Adding Algolia Search to Docusaurus Site
Introduction
This is a walk-through of what it took for me to make my blog & digital garden ronamosa.io searchable using Algolia. I had the added benefit of using Cloudflare CDN in front of my website, so that needed to be taken into account as well.
If you get it all right, you get this:
The official documentation for setting this up you can follow here: https://docusaurus.io/docs/search.
Pre-requisites
- A static site running [docusaurus v2.0](https://docusaurus.io/ v2.0)
- An Algolia Account (free)
- Note: I used my GitHub account to federate in but later on I set a password as well.
- Apply to join Algolia's Docsearch program.
- Your site needs to be publicly available (open source)
- Your site needs to be technical documentation of an open source project, or a tech blog.
Apply and wait...
Setup Algolia Crawler
Once you're accepted into the program, log into your Algolia account and go to the Algolia Crawler.
Create a Crawler
Fill in your details
Once your crawler is ready to go, you'll see your Overview
look like this:
Click >_ Editor
and your config should look like this (thsi is the standard Docusaurus config):
new Crawler({
rateLimit: 8,
maxDepth: 10,
startUrls: ["https://ronamosa.io/"], // root folder crawler starts from...
renderJavaScript: false,
sitemaps: ["https://ronamosa.io/sitemap.xml"],
ignoreCanonicalTo: true,
discoveryPatterns: ["https://ronamosa.io/**"],
schedule: "at 16:06 on Monday",
actions: [
{
indexName: "ronamosa",
pathsToMatch: ["https://ronamosa.io/**"], // don't change this due to the `url_will_not_match_config` error
recordExtractor: ({ $, helpers }) => {
// priority order: deepest active sub list header -> navbar active item -> 'Documentation'
const lvl0 =
$(
".menu__link.menu__link--sublist.menu__link--active, .navbar__item.navbar__link--active"
)
.last()
.text() || "Documentation";
return helpers.docsearch({
recordProps: {
lvl0: {
selectors: "",
defaultValue: lvl0,
},
lvl1: ["header h1", "article h1"],
lvl2: "article h2",
lvl3: "article h3",
lvl4: "article h4",
lvl5: "article h5, article td:first-child",
lvl6: "article h6",
content: "article p, article li, article td:last-child",
},
aggregateContent: true,
recordVersion: "v3",
});
},
},
],
initialIndexSettings: {
ronamosa: {
attributesForFaceting: [
"type",
"lang",
"language",
"version",
"docusaurus_tag",
],
attributesToRetrieve: [
"hierarchy",
"content",
"anchor",
"url",
"url_without_anchor",
"type",
],
attributesToHighlight: ["hierarchy", "content"],
attributesToSnippet: ["content:10"],
camelCaseAttributes: ["hierarchy", "content"],
searchableAttributes: [
"unordered(hierarchy.lvl0)",
"unordered(hierarchy.lvl1)",
"unordered(hierarchy.lvl2)",
"unordered(hierarchy.lvl3)",
"unordered(hierarchy.lvl4)",
"unordered(hierarchy.lvl5)",
"unordered(hierarchy.lvl6)",
"content",
],
distinct: true,
attributeForDistinct: "url",
customRanking: [
"desc(weight.pageRank)",
"desc(weight.level)",
"asc(weight.position)",
],
ranking: [
"words",
"filters",
"typo",
"attribute",
"proximity",
"exact",
"custom",
],
highlightPreTag: '<span class="algolia-docsearch-suggestion--highlight">',
highlightPostTag: "</span>",
minWordSizefor1Typo: 3,
minWordSizefor2Typos: 7,
allowTyposOnNumericTokens: false,
minProximity: 1,
ignorePlurals: true,
advancedSyntax: true,
attributeCriteriaComputedByMinProximity: true,
removeWordsIfNoResults: "allOptional",
},
},
appId: "9UFF3RBJQ9", // public info, save to commit.
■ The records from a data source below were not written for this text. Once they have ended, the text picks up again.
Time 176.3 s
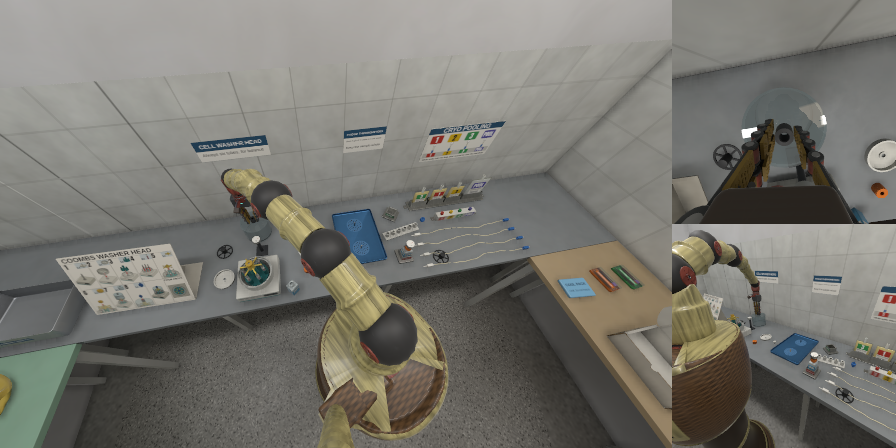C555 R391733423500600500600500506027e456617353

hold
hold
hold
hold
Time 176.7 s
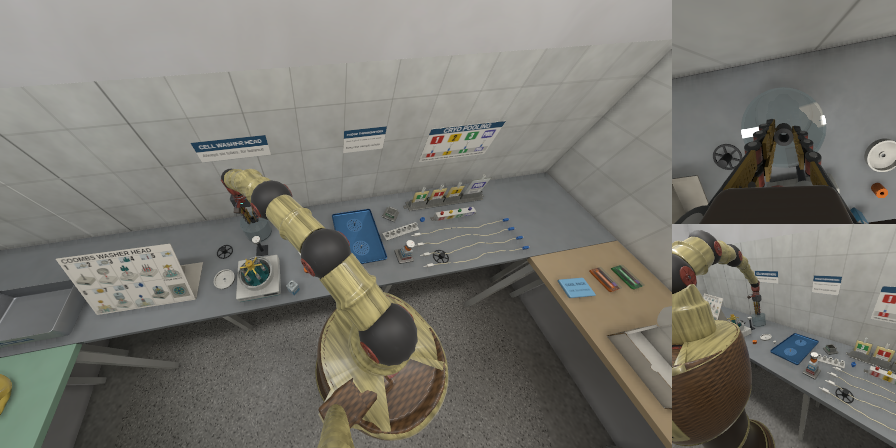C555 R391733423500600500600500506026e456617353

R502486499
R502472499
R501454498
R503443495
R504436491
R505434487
apiKey: "1f53a6f7e7f331786250c1b092794deb", // public info, save to commit.
});
This "safe to commit" API Key is a public "search-only" key that accesses your index of already publicly available information. There is an Algolia Admin API Key, now that you don't want public or committed anywhere.
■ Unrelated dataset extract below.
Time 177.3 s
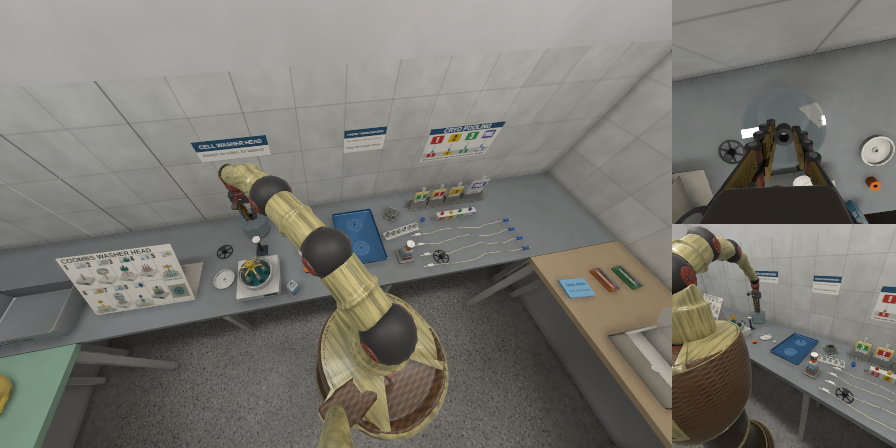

Start, or Restart your crawler and you should see results in either Success
, Ignored
and Total
. If you see more Ignored
than Success
, keep working through the next steps and if the issue persists, check out the Troubleshooting section below.
Next, configure your docusaurus site to connect to, and use the algolia crawler index to provide search results to your website users.
Configure docusaurus.config.js
Update your docusaurus.config.js
file to connect to your Algolia crawler index.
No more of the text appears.